- The paper introduces a novel flow-based model that estimates full return distributions in reinforcement learning, enhancing exploration and safety.
- It employs a flow-matching objective with ODEs to transform noise into complex return paths while using uncertainty estimates for efficient learning.
- It demonstrates a 1.3x improvement in success rates over traditional methods in both offline and offline-to-online benchmarks, ensuring robust policy performance.
Detailed Summary of "Value Flows" (2510.07650)
Introduction and Motivation
The paper "Value Flows" introduces a novel approach to distributional reinforcement learning (RL) by leveraging flow-based models to estimate the entire distribution of future returns rather than a scalar value. This approach provides robust learning signals and facilitates applications in exploration and safe RL by capturing return distributions more comprehensively. Traditional methods model return distribution via discrete bins or quantiles, but these methods often fail to capture the intricate structure of return distribution and uncertainty in decision-making states. Instead, this paper proposes utilizing modern flow-based models to improve the granularity in return distribution estimation and utilize this for identifying high return variance states.


Figure 1: Visualizing the return distribution. (Column 1) The policy completes the task of closing the window and closing the drawer using the buttons to lock and unlock them. (Column 2) C51 predicts a noisy multi-modal distribution, and (Column 3) CODAC collapses to a single return mode. (Column 4) Value Flows.
Methodology
Flow-Matching Objective
The proposed method applies a flow-matching objective to create probability density paths that satisfy the distributional Bellman equation. This method uses ordinary differential equations (ODEs) to transform a noise distribution into a complex return distribution. This is achieved by learning a time-dependent vector field that generates a probability path for the returns and adjusting this path to match observations from dynamic environments.
Flow Derivative for Uncertainty Estimation
The uncertainty in return distributions is captured using a proposed flow-derivative ODE, allowing the system to comprehend transition variance better. This uncertainty information is then employed to focus learning on making more accurate predictions in transitions where this variance is high, optimizing learning efficiency.

Figure 2: Regularizing the flow-matching loss is important. The regularization coefficient lambda needs to be tuned for better performance.
Algorithm Components
The complete algorithm, named Value Flows, involves:
- Learning the Vector Field: Using a flow-matching loss to fit the return distribution. The loss is weighted by the aleatoric uncertainty to prioritize fitting more ambiguous areas accurately.
- Policy Extraction: In offline settings, a behavioral cloning policy is employed with rejection sampling to find actions maximizing the Q-value estimation. In offline-to-online transitions, a one-step flow policy is trained to maximize Q-values while respecting behavioral constraints.
- Practical Constraints: The algorithm is efficient in estimating return variance and expectation, contributing to a stable learning framework.
Figure 3: Value Flows continues outperforming prior methods with online interactions.
Experiments and Results
Benchmarks Evaluated
The method was evaluated across both offline and offline-to-online RL tasks, using state-based and image-based benchmarks from OGBench and D4RL datasets.

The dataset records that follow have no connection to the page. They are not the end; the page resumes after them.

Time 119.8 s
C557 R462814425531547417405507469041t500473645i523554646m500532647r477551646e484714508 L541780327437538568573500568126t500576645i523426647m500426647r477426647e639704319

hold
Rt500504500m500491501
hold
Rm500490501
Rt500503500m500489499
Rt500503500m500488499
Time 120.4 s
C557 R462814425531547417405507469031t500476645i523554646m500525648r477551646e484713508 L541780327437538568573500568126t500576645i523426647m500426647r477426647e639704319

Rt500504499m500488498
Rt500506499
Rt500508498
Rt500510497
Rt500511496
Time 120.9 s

Smart Prediction and Superior Performance
- The proposed Value Flows framework improves the estimation of multimodal return distributions and shows a significant gain (1.3x on average) in success rates across various settings. It outperforms both traditional distributional methods (e.g., C51, IQN) and other policy-based RL methods.

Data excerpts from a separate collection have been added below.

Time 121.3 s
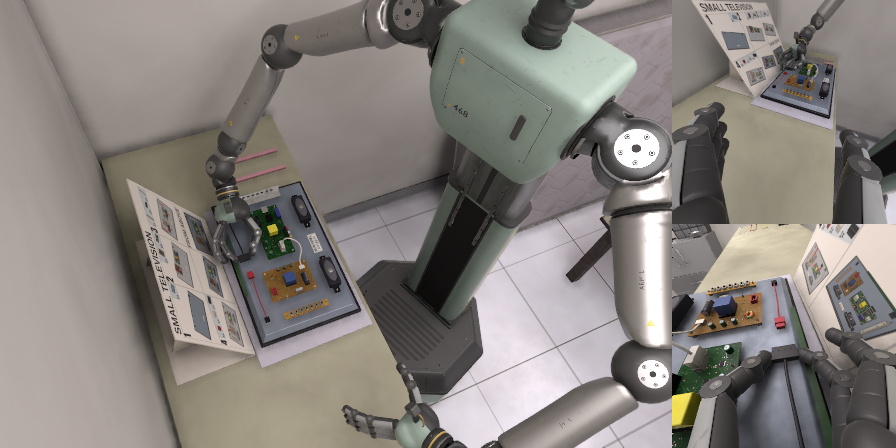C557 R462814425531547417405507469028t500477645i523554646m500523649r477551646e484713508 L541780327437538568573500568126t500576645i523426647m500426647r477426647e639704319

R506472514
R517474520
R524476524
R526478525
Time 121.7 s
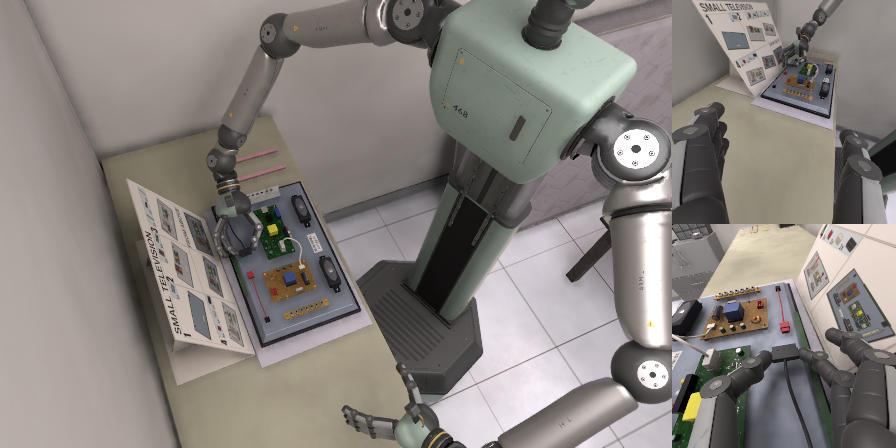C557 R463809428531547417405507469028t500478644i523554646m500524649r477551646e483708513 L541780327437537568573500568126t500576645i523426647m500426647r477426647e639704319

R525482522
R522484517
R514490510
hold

- For offline-to-online fine-tuning, Value Flows demonstrates strong sample efficiency by effectively using online data to adjust previously learned models.

Figure 4: Value Flows visualization showing the efficiency in learning complex return distributions.

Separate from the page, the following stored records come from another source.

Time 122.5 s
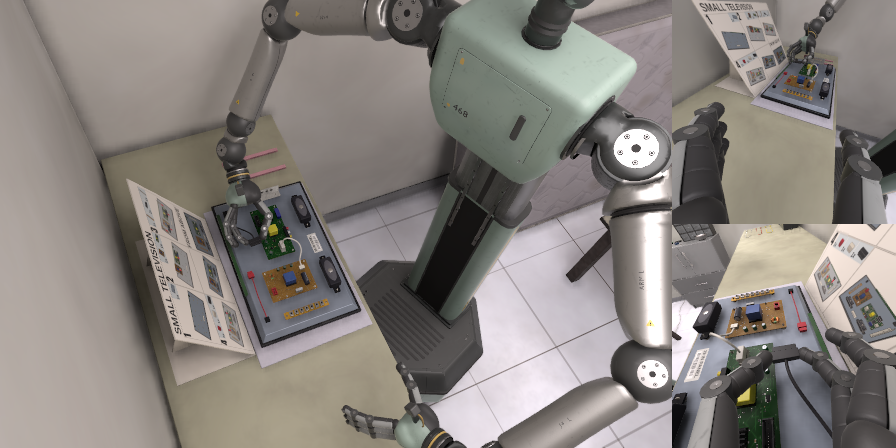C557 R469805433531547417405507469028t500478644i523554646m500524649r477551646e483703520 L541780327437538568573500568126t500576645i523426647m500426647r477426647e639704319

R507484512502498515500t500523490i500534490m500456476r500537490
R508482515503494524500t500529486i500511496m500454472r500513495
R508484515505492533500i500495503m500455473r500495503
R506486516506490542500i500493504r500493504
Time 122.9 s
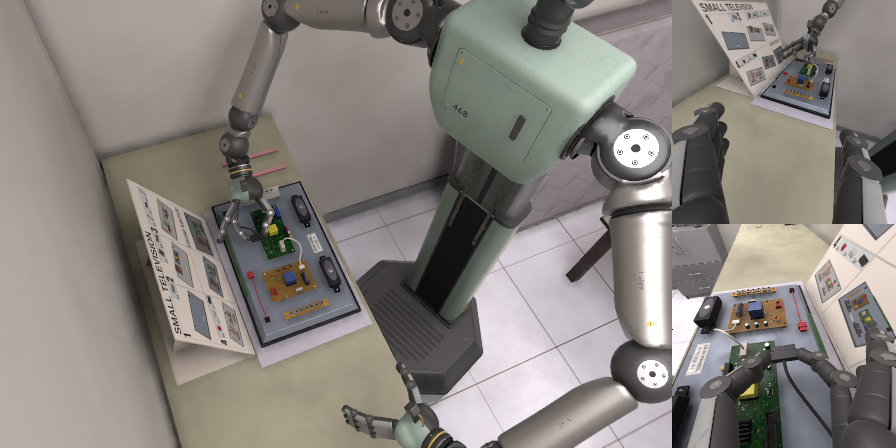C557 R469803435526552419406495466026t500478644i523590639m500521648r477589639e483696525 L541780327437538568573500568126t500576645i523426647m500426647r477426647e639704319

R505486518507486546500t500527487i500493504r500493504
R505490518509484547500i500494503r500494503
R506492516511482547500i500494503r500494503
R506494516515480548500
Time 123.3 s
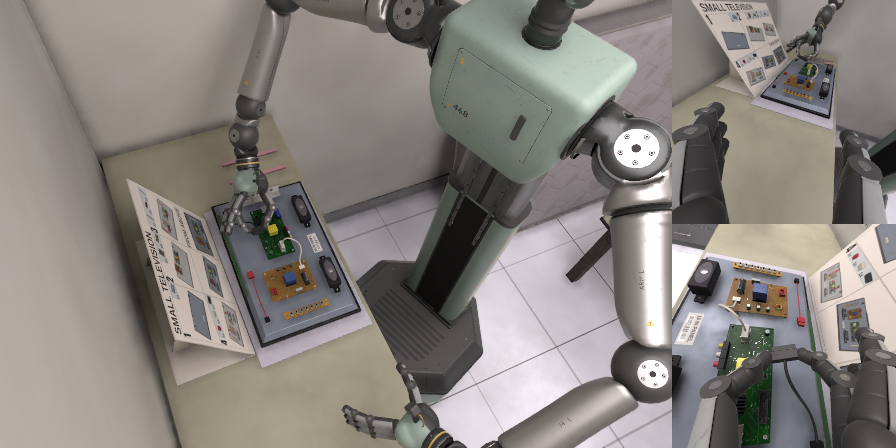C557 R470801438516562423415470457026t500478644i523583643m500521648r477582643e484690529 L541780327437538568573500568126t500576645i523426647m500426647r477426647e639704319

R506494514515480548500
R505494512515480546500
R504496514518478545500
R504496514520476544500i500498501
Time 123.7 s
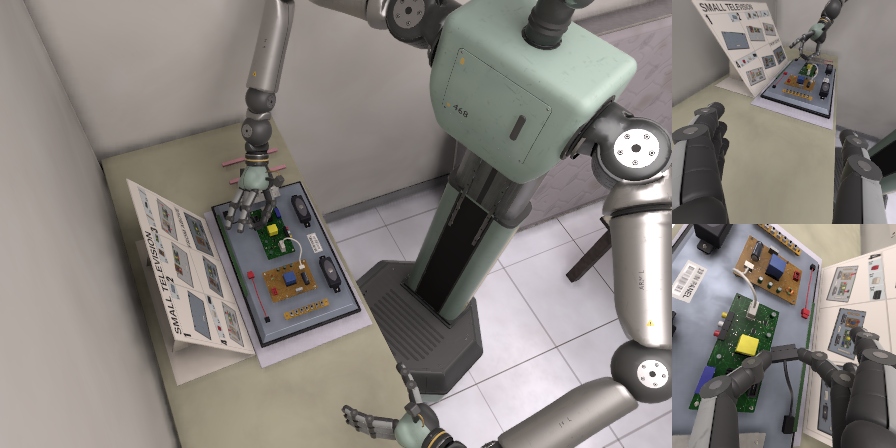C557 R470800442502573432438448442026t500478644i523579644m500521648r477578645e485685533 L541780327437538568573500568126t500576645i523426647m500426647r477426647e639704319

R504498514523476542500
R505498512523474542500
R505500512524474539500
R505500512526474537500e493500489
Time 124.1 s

Conclusion and Future Work
Value Flows presents an advanced methodology for reinforcement learning that can leverage the nuanced return distributions to make informed policy decisions. While it exhibits strong performance, future work could explore disentangling epistemic from aleatoric uncertainty to further refine decision-making and ultimately enhance the robustness of the policy extraction mechanisms.
Further experimental work could present opportunities for integrating more sophisticated policy structures within the distributional RL framework to exploit these modeling advancements fully. Potential limitations are mentioned in estimating uncertainties fully and adapting policies in highly dynamic environments without further constraints.
Such explorations and improvements could continue refining this innovative approach, bridging theoretical developments with impactful real-world applications.